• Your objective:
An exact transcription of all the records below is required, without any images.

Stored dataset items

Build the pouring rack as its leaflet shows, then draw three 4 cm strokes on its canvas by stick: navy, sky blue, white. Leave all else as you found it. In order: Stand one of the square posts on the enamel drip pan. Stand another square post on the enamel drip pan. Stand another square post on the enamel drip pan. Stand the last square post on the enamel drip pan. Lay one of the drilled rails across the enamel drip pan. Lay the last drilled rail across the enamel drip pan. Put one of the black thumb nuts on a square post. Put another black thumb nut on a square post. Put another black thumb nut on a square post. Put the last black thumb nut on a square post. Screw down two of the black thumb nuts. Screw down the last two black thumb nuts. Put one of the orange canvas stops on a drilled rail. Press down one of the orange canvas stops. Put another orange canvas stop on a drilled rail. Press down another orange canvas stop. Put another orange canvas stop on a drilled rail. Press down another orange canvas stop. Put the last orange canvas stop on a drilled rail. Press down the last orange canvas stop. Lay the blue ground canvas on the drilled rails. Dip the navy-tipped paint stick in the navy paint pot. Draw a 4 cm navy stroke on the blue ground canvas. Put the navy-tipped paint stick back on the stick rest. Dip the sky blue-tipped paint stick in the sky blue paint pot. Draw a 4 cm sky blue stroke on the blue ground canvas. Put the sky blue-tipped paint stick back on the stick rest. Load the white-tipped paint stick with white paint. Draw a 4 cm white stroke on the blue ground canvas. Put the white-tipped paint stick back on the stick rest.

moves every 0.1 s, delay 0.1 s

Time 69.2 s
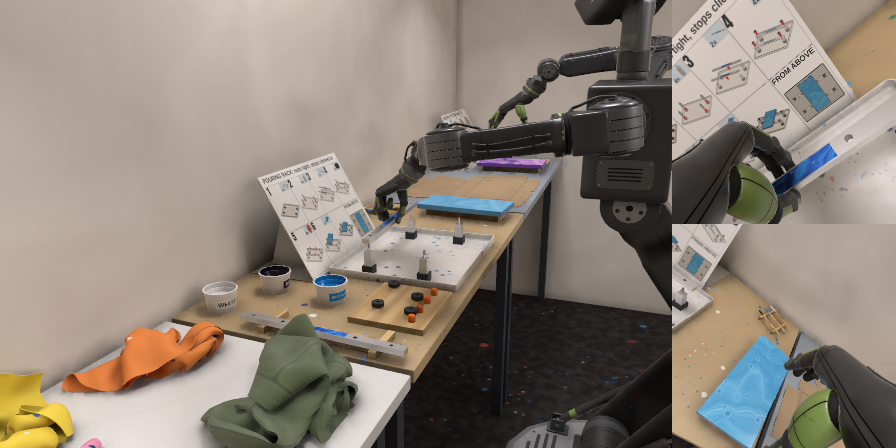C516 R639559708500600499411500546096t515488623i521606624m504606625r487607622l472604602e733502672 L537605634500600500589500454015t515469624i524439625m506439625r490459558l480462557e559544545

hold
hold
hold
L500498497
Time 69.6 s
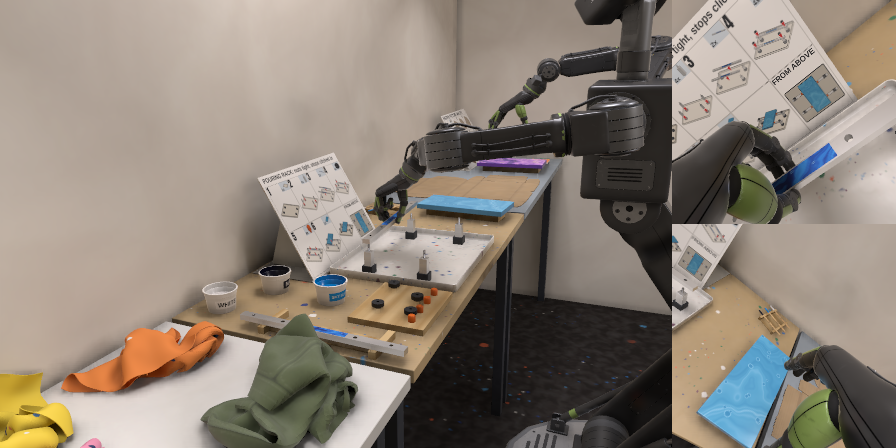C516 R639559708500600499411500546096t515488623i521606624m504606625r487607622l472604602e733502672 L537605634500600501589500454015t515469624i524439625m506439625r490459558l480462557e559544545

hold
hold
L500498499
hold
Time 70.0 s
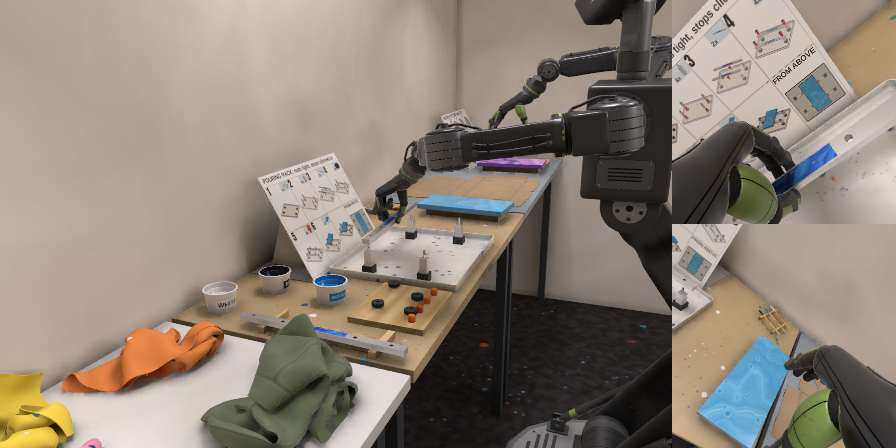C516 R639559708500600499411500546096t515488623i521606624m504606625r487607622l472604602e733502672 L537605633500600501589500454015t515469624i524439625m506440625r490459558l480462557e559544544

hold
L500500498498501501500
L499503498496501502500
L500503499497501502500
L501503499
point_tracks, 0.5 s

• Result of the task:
Build the pouring rack as its leaflet shows, then draw three 4 cm strokes on its canvas by stick: navy, sky blue, white. Leave all else as you found it. In order: Stand one of the square posts on the enamel drip pan. Stand another square post on the enamel drip pan. Stand another square post on the enamel drip pan. Stand the last square post on the enamel drip pan. Lay one of the drilled rails across the enamel drip pan. Lay the last drilled rail across the enamel drip pan. Put one of the black thumb nuts on a square post. Put another black thumb nut on a square post. Put another black thumb nut on a square post. Put the last black thumb nut on a square post. Screw down two of the black thumb nuts. Screw down the last two black thumb nuts. Put one of the orange canvas stops on a drilled rail. Press down one of the orange canvas stops. Put another orange canvas stop on a drilled rail. Press down another orange canvas stop. Put another orange canvas stop on a drilled rail. Press down another orange canvas stop. Put the last orange canvas stop on a drilled rail. Press down the last orange canvas stop. Lay the blue ground canvas on the drilled rails. Dip the navy-tipped paint stick in the navy paint pot. Draw a 4 cm navy stroke on the blue ground canvas. Put the navy-tipped paint stick back on the stick rest. Dip the sky blue-tipped paint stick in the sky blue paint pot. Draw a 4 cm sky blue stroke on the blue ground canvas. Put the sky blue-tipped paint stick back on the stick rest. Load the white-tipped paint stick with white paint. Draw a 4 cm white stroke on the blue ground canvas. Put the white-tipped paint stick back on the stick rest.

moves every 0.1 s, delay 0.1 s

Time 69.2 s
C516 R639559708500600499411500546096t515488623i521606624m504606625r487607622l472604602e733502672 L537605634500600500589500454015t515469624i524439625m506439625r490459558l480462557e559544545

hold
hold
hold
L500498497
Time 69.6 s
C516 R639559708500600499411500546096t515488623i521606624m504606625r487607622l472604602e733502672 L537605634500600501589500454015t515469624i524439625m506439625r490459558l480462557e559544545

hold
hold
L500498499
hold
Time 70.0 s
C516 R639559708500600499411500546096t515488623i521606624m504606625r487607622l472604602e733502672 L537605633500600501589500454015t515469624i524439625m506440625r490459558l480462557e559544544

hold
L500500498498501501500
L499503498496501502500
L500503499497501502500
L501503499
point_tracks, 0.5 s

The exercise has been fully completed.